Mais est-ce suffisant ? L’inflation est rarement exactement à 2%. Cela signifie-t-il alors qu’un objectif aussi précis, et donc aussi la stabilité des prix, est rarement, voire jamais, atteint ? N’est-ce pas potentiellement contre-productif ?

La banque centrale américaine, la Réserve fédérale, a abordé ce problème dans sa propre revue de stratégie en disant que l’inflation devrait être à 2% « en moyenne ». L’inflation peut être supérieure à 2 %, à condition qu’elle descende également en dessous, de sorte que « en moyenne » il atterrit sur la cible.

Alors que cette définition est facile à justifier à tout moment avec le recul, elle n’est pas facile à utiliser pour prédire l’avenir. Si l’inflation est inférieure à 2 % depuis un an, par exemple, est-il raisonnable de supposer que la banque centrale visera à être supérieure à 2 % l’année prochaine ? Ou le point de référence devrait-il être plus long qu’un an seulement ? En outre, plus l’inflation est restée longtemps d’un côté de son objectif, comme ce que nous connaissons aujourd’hui avec une faible inflation, plus il est difficile de la revenir et de la maintenir de l’autre côté aussi longtemps que nécessaire, de sorte que « en moyenne » c’est exactement à 2%.

En théorie, la stabilité des prix définie comme une inflation égale à 2 % en moyenne est raisonnable. Mais en pratique, si la définition s’arrête là, elle ne fournit pas de signal utile pouvant aider les agents économiques à former des anticipations. Mais qu’est-ce qui fournirait un signal utile ?

Il y a deux options ici.

La définition de la stabilité des prix doit également inclure un engagement explicite envers un horizon politique, moyen sur, disons, 2 ans, ou le cycle économique. Mais les banques centrales sont naturellement très réticentes à le faire, étant donné l’environnement de taux d’intérêt bas et en baisse des dix à quinze dernières années. À tout le moins, cela signifie que notre compréhension de la façon dont la politique monétaire se transmet à l’économie est imparfaite.

La deuxième option est d’avoir des bandes de tolérance autour de la cible numérique. La banque centrale viserait 2% mais tolérerait l’inflation dans une certaine fourchette autour de celle-ci. Tant que l’inflation se situe dans la bande de tolérance, elle est également de 2 % en moyenne. Mais maintenant, l’horizon temporel n’a pas besoin d’être explicitement identifié.

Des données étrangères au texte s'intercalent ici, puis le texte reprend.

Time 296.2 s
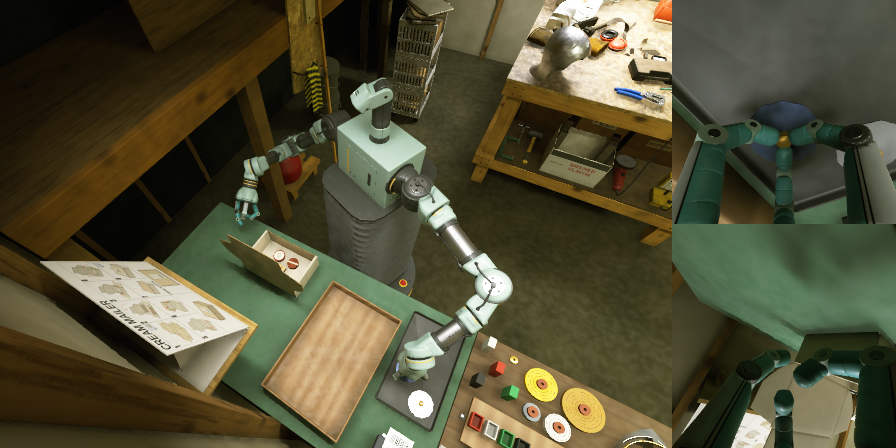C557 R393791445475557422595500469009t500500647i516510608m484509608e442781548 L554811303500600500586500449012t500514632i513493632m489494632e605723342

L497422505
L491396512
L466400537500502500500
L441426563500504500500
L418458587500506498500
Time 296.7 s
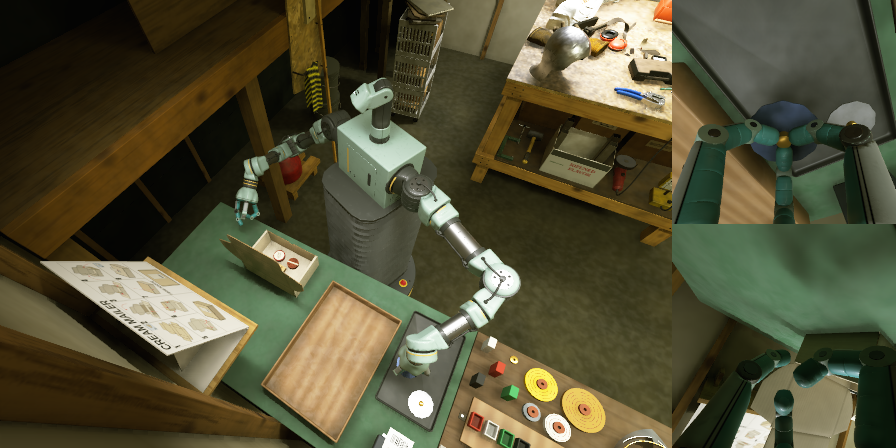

En effet, la majorité des banques centrales qui pratiquent le ciblage de l’inflation ont ces bandes de tolérance comme partie intégrante de leur politique et comme stratégie de communication. Les marchés eux-mêmes auront des opinions sur les inversions de politique à mesure que l’inflation approchera des deux bords des bandes. La largeur exacte de cette bande est discutable, mais étant donné que nous opérons dans un environnement très incertain, la banque centrale devrait pécher par excès de bandes plus larges, disons entre 0,5% et 3,5%.

Mais peut-être que la caractéristique la plus importante d’une bande de tolérance est qu’elle fournit un cadre très clair pour évaluer la performance de la banque centrale. Une stratégie transparente sur ce qui réussit et ce qui ne l’est pas profite à la banque centrale, à ses objectifs et finalement à la société.